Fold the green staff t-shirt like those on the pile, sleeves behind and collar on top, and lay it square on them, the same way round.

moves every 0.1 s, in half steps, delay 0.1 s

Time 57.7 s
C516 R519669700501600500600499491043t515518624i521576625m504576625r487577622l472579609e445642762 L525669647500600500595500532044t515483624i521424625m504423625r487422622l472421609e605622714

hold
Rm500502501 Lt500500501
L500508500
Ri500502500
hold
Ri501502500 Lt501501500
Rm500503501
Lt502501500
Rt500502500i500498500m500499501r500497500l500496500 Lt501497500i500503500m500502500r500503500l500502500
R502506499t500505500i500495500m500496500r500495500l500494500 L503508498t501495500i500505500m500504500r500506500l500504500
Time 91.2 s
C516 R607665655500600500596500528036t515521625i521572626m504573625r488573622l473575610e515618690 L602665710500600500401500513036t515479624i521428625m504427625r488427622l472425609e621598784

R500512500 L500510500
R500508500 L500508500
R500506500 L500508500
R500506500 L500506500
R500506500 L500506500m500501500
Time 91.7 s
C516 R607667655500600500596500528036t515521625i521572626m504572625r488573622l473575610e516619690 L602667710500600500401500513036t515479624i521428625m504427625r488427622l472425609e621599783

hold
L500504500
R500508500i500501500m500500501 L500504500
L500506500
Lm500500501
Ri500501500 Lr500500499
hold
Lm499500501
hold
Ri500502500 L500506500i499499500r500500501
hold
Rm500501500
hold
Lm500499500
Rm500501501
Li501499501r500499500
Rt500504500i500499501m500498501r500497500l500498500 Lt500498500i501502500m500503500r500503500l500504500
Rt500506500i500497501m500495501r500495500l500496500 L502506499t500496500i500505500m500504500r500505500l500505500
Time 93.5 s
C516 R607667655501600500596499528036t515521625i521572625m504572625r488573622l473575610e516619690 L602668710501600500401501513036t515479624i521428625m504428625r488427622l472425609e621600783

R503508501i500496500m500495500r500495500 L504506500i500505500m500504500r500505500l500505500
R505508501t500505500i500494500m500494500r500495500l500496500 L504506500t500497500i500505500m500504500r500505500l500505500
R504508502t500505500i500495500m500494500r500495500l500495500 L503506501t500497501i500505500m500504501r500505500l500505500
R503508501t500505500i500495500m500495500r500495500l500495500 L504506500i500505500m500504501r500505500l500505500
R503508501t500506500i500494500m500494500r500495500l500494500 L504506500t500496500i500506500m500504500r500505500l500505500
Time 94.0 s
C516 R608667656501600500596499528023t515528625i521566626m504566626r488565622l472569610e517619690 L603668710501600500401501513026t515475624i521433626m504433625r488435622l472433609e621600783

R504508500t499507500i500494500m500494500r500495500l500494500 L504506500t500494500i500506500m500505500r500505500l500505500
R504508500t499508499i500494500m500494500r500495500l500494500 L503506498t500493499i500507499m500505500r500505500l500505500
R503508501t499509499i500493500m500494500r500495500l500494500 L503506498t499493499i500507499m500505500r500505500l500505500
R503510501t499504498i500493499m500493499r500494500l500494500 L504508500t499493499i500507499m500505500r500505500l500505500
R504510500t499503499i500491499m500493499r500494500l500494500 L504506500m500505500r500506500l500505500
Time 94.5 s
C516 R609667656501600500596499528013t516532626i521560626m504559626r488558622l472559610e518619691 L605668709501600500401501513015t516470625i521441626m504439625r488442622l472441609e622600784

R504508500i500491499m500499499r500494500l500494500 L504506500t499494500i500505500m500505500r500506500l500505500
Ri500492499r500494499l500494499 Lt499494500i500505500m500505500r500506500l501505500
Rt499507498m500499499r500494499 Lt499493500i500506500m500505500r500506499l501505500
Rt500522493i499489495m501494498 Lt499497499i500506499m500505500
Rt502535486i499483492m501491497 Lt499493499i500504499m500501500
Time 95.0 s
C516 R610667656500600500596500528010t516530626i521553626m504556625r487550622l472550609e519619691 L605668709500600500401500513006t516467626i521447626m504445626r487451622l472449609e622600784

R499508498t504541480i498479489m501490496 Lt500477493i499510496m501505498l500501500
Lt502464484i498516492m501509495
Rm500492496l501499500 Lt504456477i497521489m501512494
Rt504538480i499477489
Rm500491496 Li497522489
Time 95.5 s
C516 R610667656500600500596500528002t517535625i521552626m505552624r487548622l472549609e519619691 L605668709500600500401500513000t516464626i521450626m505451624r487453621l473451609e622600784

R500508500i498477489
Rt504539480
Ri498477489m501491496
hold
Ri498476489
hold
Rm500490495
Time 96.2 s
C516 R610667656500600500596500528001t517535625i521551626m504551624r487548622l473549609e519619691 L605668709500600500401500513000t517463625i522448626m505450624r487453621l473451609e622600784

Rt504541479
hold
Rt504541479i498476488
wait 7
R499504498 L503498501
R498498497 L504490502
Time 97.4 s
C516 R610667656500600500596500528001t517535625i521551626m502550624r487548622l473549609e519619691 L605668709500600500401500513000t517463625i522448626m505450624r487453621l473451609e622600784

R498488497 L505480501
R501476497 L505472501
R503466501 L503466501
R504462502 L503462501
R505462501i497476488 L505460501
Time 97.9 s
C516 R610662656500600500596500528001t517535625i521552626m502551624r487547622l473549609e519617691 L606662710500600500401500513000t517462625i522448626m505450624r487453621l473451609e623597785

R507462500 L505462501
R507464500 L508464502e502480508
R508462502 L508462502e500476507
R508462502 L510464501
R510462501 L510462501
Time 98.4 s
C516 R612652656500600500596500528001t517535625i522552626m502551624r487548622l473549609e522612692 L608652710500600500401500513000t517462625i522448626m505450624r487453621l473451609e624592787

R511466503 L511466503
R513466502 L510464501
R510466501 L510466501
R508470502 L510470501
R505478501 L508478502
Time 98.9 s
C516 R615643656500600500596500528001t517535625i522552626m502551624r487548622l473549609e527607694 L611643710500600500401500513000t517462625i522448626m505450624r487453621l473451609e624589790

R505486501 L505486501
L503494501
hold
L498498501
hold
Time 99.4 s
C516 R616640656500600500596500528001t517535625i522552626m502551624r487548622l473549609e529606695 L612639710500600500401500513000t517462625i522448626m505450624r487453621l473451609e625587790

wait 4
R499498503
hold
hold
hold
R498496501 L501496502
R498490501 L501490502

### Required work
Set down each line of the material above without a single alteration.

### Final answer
Fold the green staff t-shirt like those on the pile, sleeves behind and collar on top, and lay it square on them, the same way round.

moves every 0.1 s, in half steps, delay 0.1 s

Time 57.7 s
C516 R519669700501600500600499491043t515518624i521576625m504576625r487577622l472579609e445642762 L525669647500600500595500532044t515483624i521424625m504423625r487422622l472421609e605622714

hold
Rm500502501 Lt500500501
L500508500
Ri500502500
hold
Ri501502500 Lt501501500
Rm500503501
Lt502501500
Rt500502500i500498500m500499501r500497500l500496500 Lt501497500i500503500m500502500r500503500l500502500
R502506499t500505500i500495500m500496500r500495500l500494500 L503508498t501495500i500505500m500504500r500506500l500504500
Time 91.2 s
C516 R607665655500600500596500528036t515521625i521572626m504573625r488573622l473575610e515618690 L602665710500600500401500513036t515479624i521428625m504427625r488427622l472425609e621598784

R500512500 L500510500
R500508500 L500508500
R500506500 L500508500
R500506500 L500506500
R500506500 L500506500m500501500
Time 91.7 s
C516 R607667655500600500596500528036t515521625i521572626m504572625r488573622l473575610e516619690 L602667710500600500401500513036t515479624i521428625m504427625r488427622l472425609e621599783

hold
L500504500
R500508500i500501500m500500501 L500504500
L500506500
Lm500500501
Ri500501500 Lr500500499
hold
Lm499500501
hold
Ri500502500 L500506500i499499500r500500501
hold
Rm500501500
hold
Lm500499500
Rm500501501
Li501499501r500499500
Rt500504500i500499501m500498501r500497500l500498500 Lt500498500i501502500m500503500r500503500l500504500
Rt500506500i500497501m500495501r500495500l500496500 L502506499t500496500i500505500m500504500r500505500l500505500
Time 93.5 s
C516 R607667655501600500596499528036t515521625i521572625m504572625r488573622l473575610e516619690 L602668710501600500401501513036t515479624i521428625m504428625r488427622l472425609e621600783

R503508501i500496500m500495500r500495500 L504506500i500505500m500504500r500505500l500505500
R505508501t500505500i500494500m500494500r500495500l500496500 L504506500t500497500i500505500m500504500r500505500l500505500
R504508502t500505500i500495500m500494500r500495500l500495500 L503506501t500497501i500505500m500504501r500505500l500505500
R503508501t500505500i500495500m500495500r500495500l500495500 L504506500i500505500m500504501r500505500l500505500
R503508501t500506500i500494500m500494500r500495500l500494500 L504506500t500496500i500506500m500504500r500505500l500505500
Time 94.0 s
C516 R608667656501600500596499528023t515528625i521566626m504566626r488565622l472569610e517619690 L603668710501600500401501513026t515475624i521433626m504433625r488435622l472433609e621600783

R504508500t499507500i500494500m500494500r500495500l500494500 L504506500t500494500i500506500m500505500r500505500l500505500
R504508500t499508499i500494500m500494500r500495500l500494500 L503506498t500493499i500507499m500505500r500505500l500505500
R503508501t499509499i500493500m500494500r500495500l500494500 L503506498t499493499i500507499m500505500r500505500l500505500
R503510501t499504498i500493499m500493499r500494500l500494500 L504508500t499493499i500507499m500505500r500505500l500505500
R504510500t499503499i500491499m500493499r500494500l500494500 L504506500m500505500r500506500l500505500
Time 94.5 s
C516 R609667656501600500596499528013t516532626i521560626m504559626r488558622l472559610e518619691 L605668709501600500401501513015t516470625i521441626m504439625r488442622l472441609e622600784

R504508500i500491499m500499499r500494500l500494500 L504506500t499494500i500505500m500505500r500506500l500505500
Ri500492499r500494499l500494499 Lt499494500i500505500m500505500r500506500l501505500
Rt499507498m500499499r500494499 Lt499493500i500506500m500505500r500506499l501505500
Rt500522493i499489495m501494498 Lt499497499i500506499m500505500
Rt502535486i499483492m501491497 Lt499493499i500504499m500501500
Time 95.0 s
C516 R610667656500600500596500528010t516530626i521553626m504556625r487550622l472550609e519619691 L605668709500600500401500513006t516467626i521447626m504445626r487451622l472449609e622600784

R499508498t504541480i498479489m501490496 Lt500477493i499510496m501505498l500501500
Lt502464484i498516492m501509495
Rm500492496l501499500 Lt504456477i497521489m501512494
Rt504538480i499477489
Rm500491496 Li497522489
Time 95.5 s
C516 R610667656500600500596500528002t517535625i521552626m505552624r487548622l472549609e519619691 L605668709500600500401500513000t516464626i521450626m505451624r487453621l473451609e622600784

R500508500i498477489
Rt504539480
Ri498477489m501491496
hold
Ri498476489
hold
Rm500490495
Time 96.2 s
C516 R610667656500600500596500528001t517535625i521551626m504551624r487548622l473549609e519619691 L605668709500600500401500513000t517463625i522448626m505450624r487453621l473451609e622600784

Rt504541479
hold
Rt504541479i498476488
wait 7
R499504498 L503498501
R498498497 L504490502
Time 97.4 s
C516 R610667656500600500596500528001t517535625i521551626m502550624r487548622l473549609e519619691 L605668709500600500401500513000t517463625i522448626m505450624r487453621l473451609e622600784

R498488497 L505480501
R501476497 L505472501
R503466501 L503466501
R504462502 L503462501
R505462501i497476488 L505460501
Time 97.9 s
C516 R610662656500600500596500528001t517535625i521552626m502551624r487547622l473549609e519617691 L606662710500600500401500513000t517462625i522448626m505450624r487453621l473451609e623597785

R507462500 L505462501
R507464500 L508464502e502480508
R508462502 L508462502e500476507
R508462502 L510464501
R510462501 L510462501
Time 98.4 s
C516 R612652656500600500596500528001t517535625i522552626m502551624r487548622l473549609e522612692 L608652710500600500401500513000t517462625i522448626m505450624r487453621l473451609e624592787

R511466503 L511466503
R513466502 L510464501
R510466501 L510466501
R508470502 L510470501
R505478501 L508478502
Time 98.9 s
C516 R615643656500600500596500528001t517535625i522552626m502551624r487548622l473549609e527607694 L611643710500600500401500513000t517462625i522448626m505450624r487453621l473451609e624589790

R505486501 L505486501
L503494501
hold
L498498501
hold
Time 99.4 s
C516 R616640656500600500596500528001t517535625i522552626m502551624r487548622l473549609e529606695 L612639710500600500401500513000t517462625i522448626m505450624r487453621l473451609e625587790

wait 4
R499498503
hold
hold
hold
R498496501 L501496502
R498490501 L501490502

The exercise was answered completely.